Sam looked up quickly, a bright spark of life in his eyes. "Yeah. Yeah, isolated. That's-yeah."

"Hey," Dean said, forking a huge bite of pasta into his mouth, letting the dill settle on his tongue while he talked rudely through it. "I may not be in your head for real but I'm probably the closest you're going to get to someone who'll understand. I know it's not like I get your every emotion. Damn, I wouldn't even want to. But you're not alone in this, Sammy. You got me."

Sam was looking up at the washboard and spade hung on the wall over the cabinets, some previous tenant's idea of décor. He looked down again to meet Dean's eyes, and it was like a punch to the gut. "I know," he said, and Dean felt it all the way down to his toes.

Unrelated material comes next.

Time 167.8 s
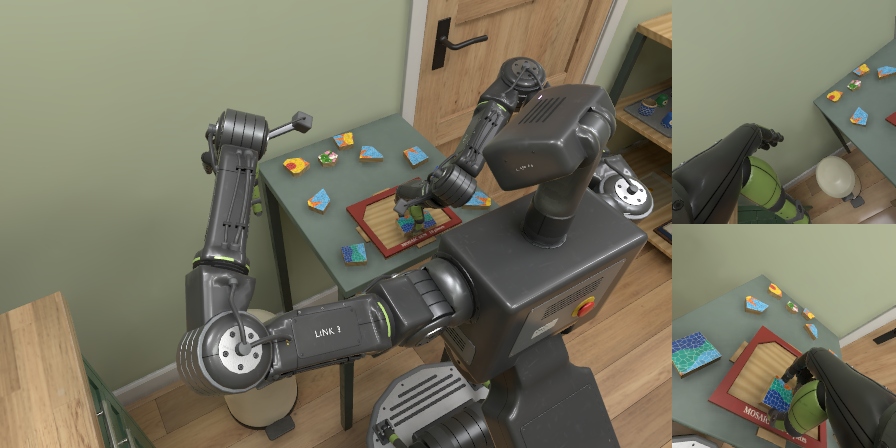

Sam gulped the last of his whiskey and set his glass in the sink, wandering back to bed with a hand in his hair.

Dean ate a couple more bites of salad, capped the tupper, and put it back, leaning his forehead on the cool stainless steel of the fridge. He had an idea, and it was a good one, but if he didn't judge it just right, he'd probably get punched in the gut for real. He grabbed his book off the rickety table by the front door.

He padded down the hall to Sam's room, his door pushed to but not shut all the way. That was already a good sign. Dean sidled in. Sam was curled up under the covers, facing the door, hair splayed across the pillow and the comforter pulled up to his chin. "Sammy," Dean said, and Sam's eyes slid open-he already knew Dean was there.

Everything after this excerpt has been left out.